The hatred that must not be named | Robert L. Wolkoff


Anti-Semitism is hatred that must not be named. At least it seems safe.
Recently, the Jewish world held its collective breath when hostages were taken from a synagogue in Colleyville, Texas. The hostage-taker had gone to a synagogue because he was filled with fantasies about “almighty” Jews who could order governments to do whatever they want — in this case, demand that the US releases woman convicted of attempted murder of US soldiers. During her trial, she had demanded that jurors undergo a DNA test to ensure that they had no “Zionist or Israeli background”. The hostage taker’s last words included the phrase “f******* Jews”.

Considering all of this, one would have imagined that after the terrorist’s death, the FBI would offer a direct condemnation of his anti-Semitism. But then, not only was there no condemnation, but there was no anti-Semitism. According to the FBI, the actions of the hostage taker were not “specifically related to the Jewish community”.

Anti-Semitism is hatred that must not be named.

Of course, the next day, when the outrage (and absurdity) mounted, the FBI backtracked and admitted what any clear-headed 8-year-old already knew. But, they were quick to add, “This is a terrorism-related case, in which the Jewish community has been targeted,” as if it were a coincidence that it was the Jewish community that was aimed. Instead, they might have noticed that the hostage taker had intentionally bypassed Colleyville’s 26 churches (i.e. 2 per square mile) to get to – wait for it – Beth Israel.

Similarly, after the horror of the attack, one would have expected the ADL to issue a strong condemnation. And they did – out of Islamophobia. The ADL devoted a paragraph of a lengthy report to jihadist praise of the terrorist, but several pages condemning right-wing extremism and “anti-Muslim bigotry”. I understand that Muslims around the world should not be portrayed as terrorists, when in fact all sorts of Muslim groups, including the local Colleyville Mosque, have to their credit condemned the act of terrorism. But the fact that one should not generalize does not also mean that one should not specify, and call things by their proper name.

The fact that not all Muslims are terrorists does not mean that no Muslim is a terrorist. In truth, there have been enough Muslim terrorists to take over entire countries. What do we gain by ignoring this? The terrorist’s family claimed that he suffered from mental instability. Maybe (although this explanation/apology is getting a bit worn). But isn’t it interesting that the mental state of Muslim terrorists never leads them to attack Eskimos. Only Jews. Why do you think it is like that? Of course, it couldn’t be anti-Semitism, because anti-Semitism is hatred that must not be named.

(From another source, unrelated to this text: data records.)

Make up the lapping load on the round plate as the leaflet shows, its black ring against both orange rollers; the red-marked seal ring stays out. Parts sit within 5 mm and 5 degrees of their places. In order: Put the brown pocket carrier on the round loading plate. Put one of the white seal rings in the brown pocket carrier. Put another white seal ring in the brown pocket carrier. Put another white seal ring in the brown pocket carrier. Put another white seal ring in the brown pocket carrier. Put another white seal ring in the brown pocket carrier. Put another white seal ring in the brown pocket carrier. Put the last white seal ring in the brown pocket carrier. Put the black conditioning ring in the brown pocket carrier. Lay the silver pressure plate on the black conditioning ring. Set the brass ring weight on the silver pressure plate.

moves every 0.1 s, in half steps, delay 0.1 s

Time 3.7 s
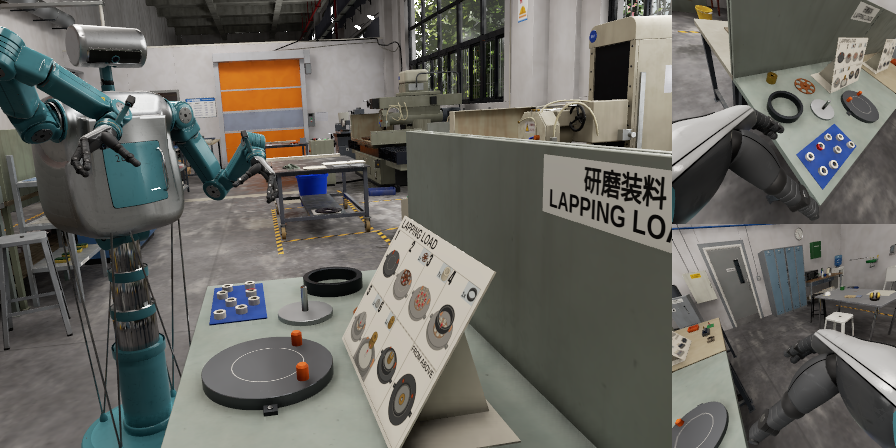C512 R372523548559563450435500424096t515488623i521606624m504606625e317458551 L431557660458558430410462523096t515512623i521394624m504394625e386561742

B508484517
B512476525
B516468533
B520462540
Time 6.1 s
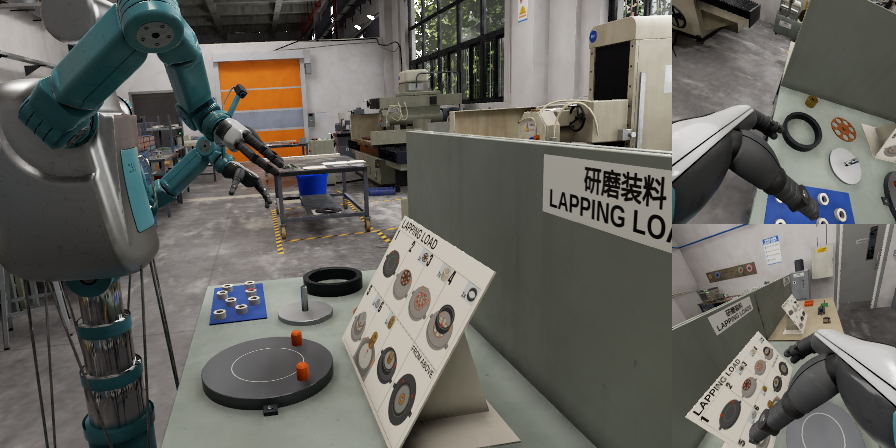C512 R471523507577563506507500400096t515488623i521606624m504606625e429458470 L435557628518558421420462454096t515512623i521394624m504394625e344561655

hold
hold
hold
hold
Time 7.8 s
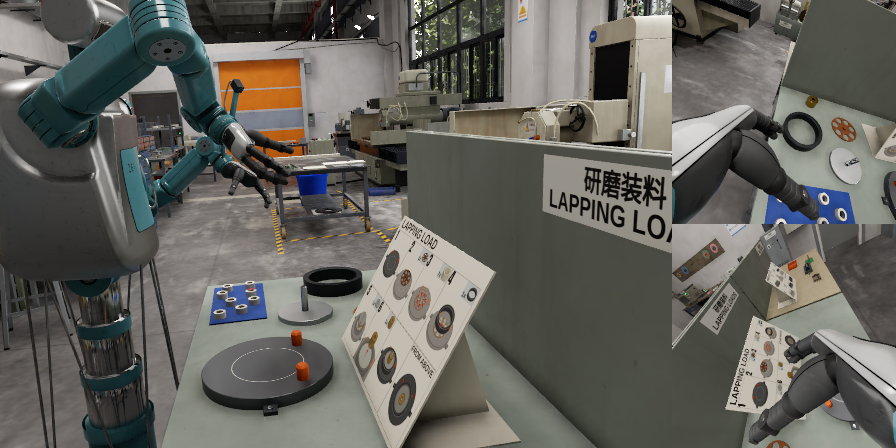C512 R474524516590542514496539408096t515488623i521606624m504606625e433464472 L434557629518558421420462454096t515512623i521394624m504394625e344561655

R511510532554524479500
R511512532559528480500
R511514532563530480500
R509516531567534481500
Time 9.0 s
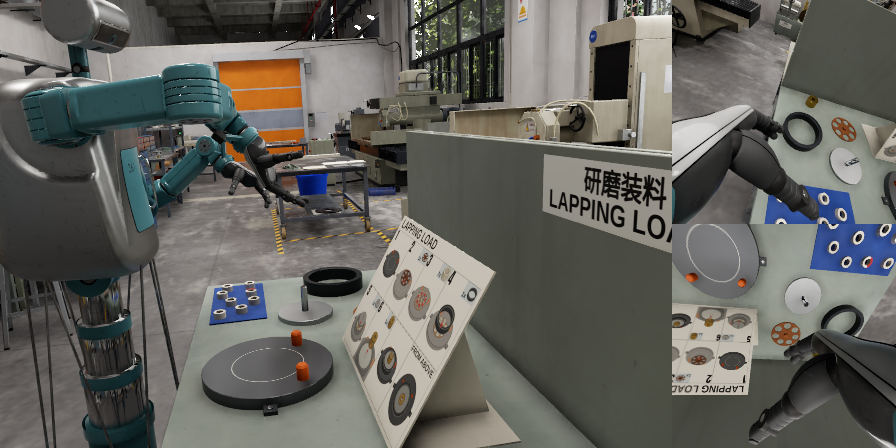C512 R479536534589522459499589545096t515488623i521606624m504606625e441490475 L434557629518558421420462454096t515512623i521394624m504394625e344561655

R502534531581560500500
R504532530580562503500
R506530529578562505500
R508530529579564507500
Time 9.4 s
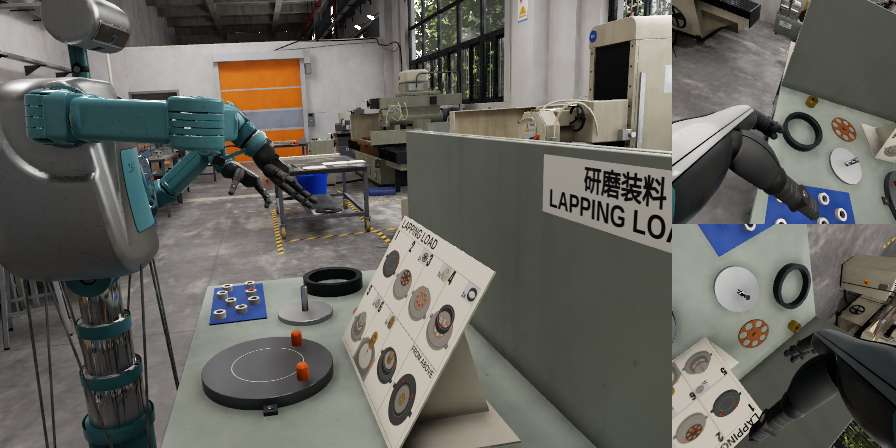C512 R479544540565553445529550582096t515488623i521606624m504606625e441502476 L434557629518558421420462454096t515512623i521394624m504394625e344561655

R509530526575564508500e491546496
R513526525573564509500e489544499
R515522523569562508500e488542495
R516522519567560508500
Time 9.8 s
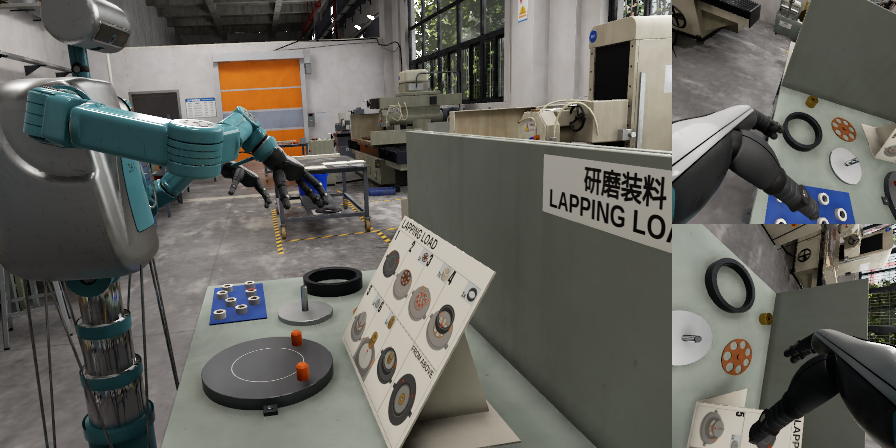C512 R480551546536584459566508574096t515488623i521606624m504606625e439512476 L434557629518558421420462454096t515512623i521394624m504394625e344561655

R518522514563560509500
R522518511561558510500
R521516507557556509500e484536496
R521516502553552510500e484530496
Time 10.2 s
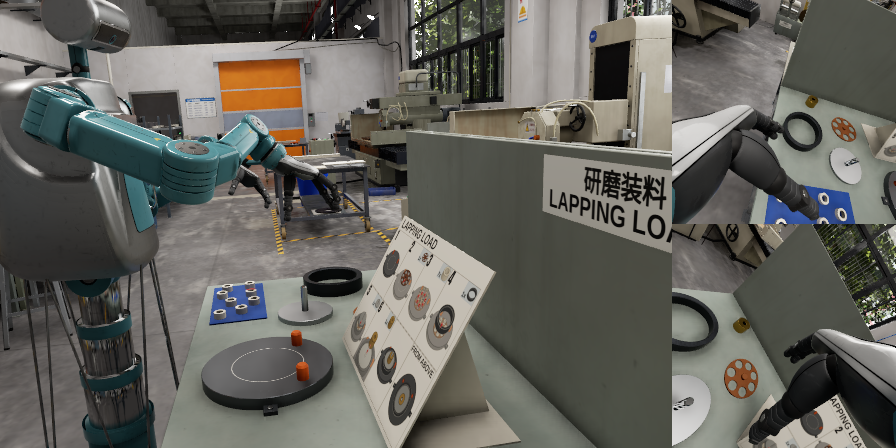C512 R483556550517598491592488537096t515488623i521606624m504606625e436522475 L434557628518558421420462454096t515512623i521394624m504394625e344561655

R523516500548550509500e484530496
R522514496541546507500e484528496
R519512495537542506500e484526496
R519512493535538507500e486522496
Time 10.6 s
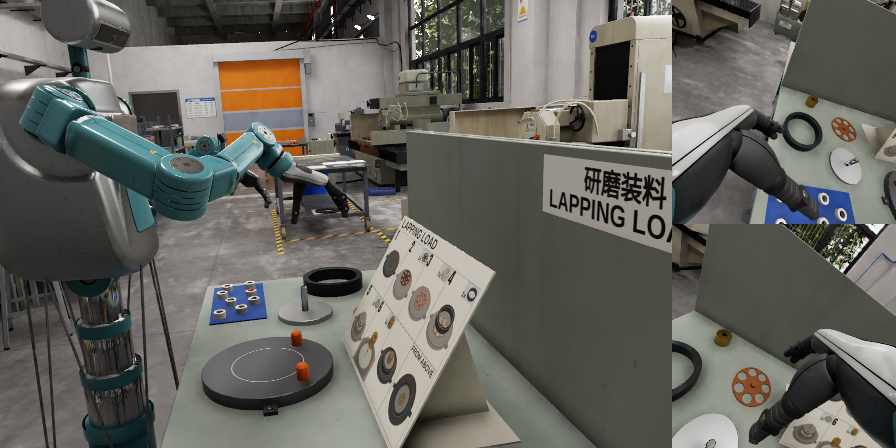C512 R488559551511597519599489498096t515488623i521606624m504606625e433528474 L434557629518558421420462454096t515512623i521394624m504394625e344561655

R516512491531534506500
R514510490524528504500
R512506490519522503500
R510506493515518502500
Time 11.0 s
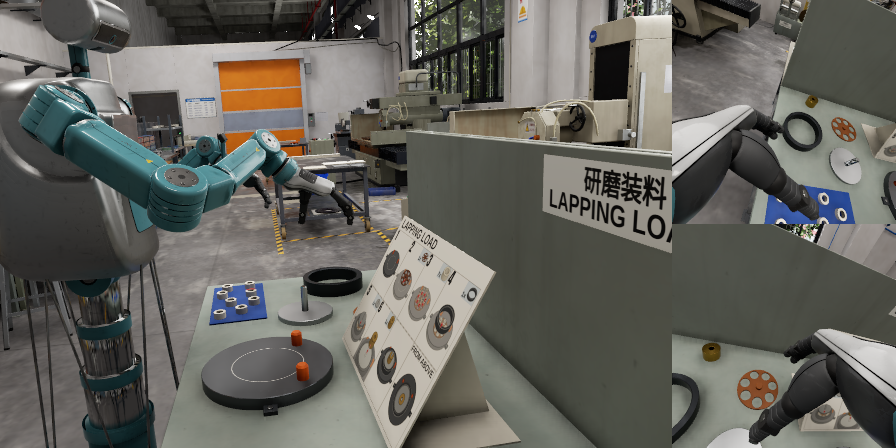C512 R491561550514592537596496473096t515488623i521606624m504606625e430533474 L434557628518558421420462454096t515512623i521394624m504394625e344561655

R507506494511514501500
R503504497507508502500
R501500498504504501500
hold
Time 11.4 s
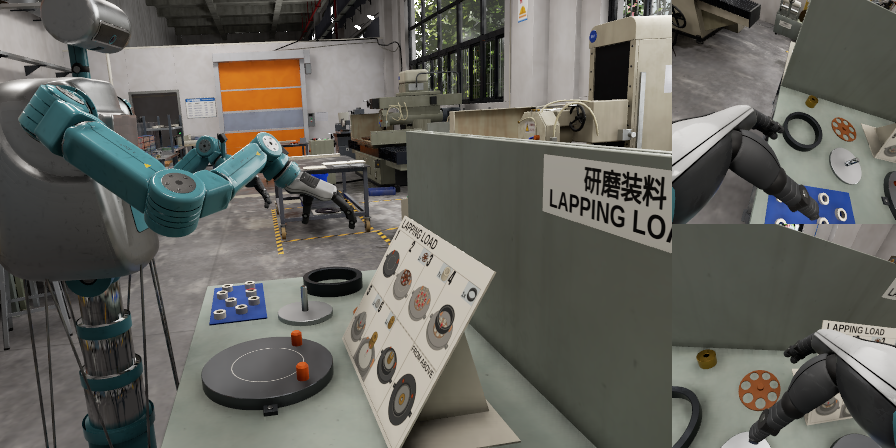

Meanwhile, under the California sun, another “unnamed” drama is playing out. A young Arab woman protested against USC for discrimination. She suffered negative consequences because of her online comments, including “I want to kill all the fucking Zionists” and “Curse the Jews.” But, explain its apologists, it has nothing to do with anti-Semitism. Of course not, because anti-Semitism is hatred that must not be named. Instead, we are told, we need to “understand” his words “in context.” Frankly, I’m curious what that context might be. Here’s a thought experiment: In what context would it be morally acceptable to say, “I want to kill all the fucking Palestinians!” »?
I’ll wait.

What all of these stories (and many more, believe me) share is a reluctance to call things by their name. The good folks at Zioness have something to say about it: “[T]Arguing about Jews, as Jews, is anti-Semitic. Targeting Jews in a synagogue is anti-Semitic. Targeting Jews in a synagogue on Shabbat is anti-Semitic. Sudden stop. You cannot fight anti-Semitism without calling it anti-Semitism. You cannot fight for Jews by responding to an anti-Semitic attack with general statements about “confronting all forms of hatred” or with “prayers for peace.” Your willingness to use the words and name our community is directly linked to the potential for personal and collective change.

In the Harry Potter novels, Harry ultimately insists on naming “he who must not be named”. He does this in the frustration of anyone who refuses to say the words, because Harry is aware that you cannot fight an enemy if you refuse to name him, and the enemy, with all his terrible power, is back.

Same for us.

Rabbi Wolkoff serves Congregation Bnai Tikvah in North Brunswick. He has published hundreds of articles and lectured internationally on Jewish topics, and has been active in both interfaith work and the fight against anti-Semitism, both in the United States and in Sweden, where he served for a decade. He is a JNF rabbi for Israel.